万涛认为, “就京东金融事件而言,所谓 ‘图片截取’ 的本质是缓存。单纯的缓存并不会泄露用户的隐私。缓存图片是否被任意上传至企业后台和利用方式是否有边界,才是判断隐私泄露与否的关键。”
那么,如何得知缓存图片是否被上传呢?2月17日,京东金融公开表示将于18日邀请第三方权威机构对京东金融APP就“是否泄露用户隐私”问题进行检测。
万涛认为,第三方机构的结果将比京东金融的声明更具有说服力,“第三方检测机构有两种,一种是证明APP本身的安全性,比如不会被黑客攻击等;一种是司法的取证类机构,更善于鉴定企业行为。第三方机构主要是依靠公信力和专业能力立足。只要该机构有足够的资质和公信力,寻求检测是一个比较有效的判断途径。”
专家:预防APP隐私泄露有办法
互联网时代,个人隐私的保护是用户关注的重点话题。
缓存用户照片违法吗?中国政法大学知识产权中心特约研究员、北京志霖律师事务所副主任赵占领表示,“不管图片内容是否涉及用户个人信息或个人隐私,如果APP仅对于用户的照片进行本地缓存、保存在用户手机里,只要不存在上传等泄露行为,并不违反法律。”但是,他强调,“为了避免用户误解甚至产生恐慌心理,有必要明确告知用户。”

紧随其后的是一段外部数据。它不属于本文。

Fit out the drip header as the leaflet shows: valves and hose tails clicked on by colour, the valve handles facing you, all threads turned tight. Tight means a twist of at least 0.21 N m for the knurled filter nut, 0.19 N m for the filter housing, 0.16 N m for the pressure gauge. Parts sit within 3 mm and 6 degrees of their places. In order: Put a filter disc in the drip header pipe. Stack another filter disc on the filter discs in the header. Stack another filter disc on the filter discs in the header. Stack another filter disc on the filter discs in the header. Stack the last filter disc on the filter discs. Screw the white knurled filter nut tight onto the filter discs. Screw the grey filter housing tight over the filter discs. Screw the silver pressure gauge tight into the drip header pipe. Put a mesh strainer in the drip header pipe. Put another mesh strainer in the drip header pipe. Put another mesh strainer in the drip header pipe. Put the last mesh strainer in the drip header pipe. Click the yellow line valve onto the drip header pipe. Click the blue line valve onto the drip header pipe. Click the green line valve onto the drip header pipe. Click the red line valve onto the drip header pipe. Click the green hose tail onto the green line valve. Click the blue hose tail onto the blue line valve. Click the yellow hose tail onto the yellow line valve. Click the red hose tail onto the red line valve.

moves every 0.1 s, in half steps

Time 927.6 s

缓存图片后会被上传吗?“在安卓系统下,APP只要获得手机图库读取权限都有可能缓存图库中的图片。”万涛说,“并且,从技术上看,APP获得图库权限后,自动缓存并上传照片是可以做到的,当然这其中也存在资源开销和实际效益问题。但是由于技术水平和条件限制,用户自己很难判断APP缓存的图片是否被上传。”
一位资深编程人员解释说,“因为处于商业保密和效率原因,APP上传下载的数据有可能是被分拆、加密、转码、打包的,这个对于普通用户来说比较难分析,或者仅仅靠截图后流量变化得出结论。”
如何有效避免各类APP盗取用户隐私信息?关闭图库权限,可以避免类似问题。在苹果手机的系统中,对于授权分为“始终授权”、“使用应用期间授权”和“永不授权”三类。万涛建议用户将相关权限调整至“使用应用期间授权”。此外,安卓系统下的授权分类目前仅有“授权”和“不授权”两类,如果图库内容有敏感隐私信息,建议用户在使用完APP后关闭相关图库的授权。
此次事件中,网友在网络平台公开对这种行为提出质疑。一位资深业内人士对这种行为表示认可,“大众的隐私意识增强倒逼厂商在隐私方面做得更完善,能够提供足够强的信用背书以及数据使用报告。”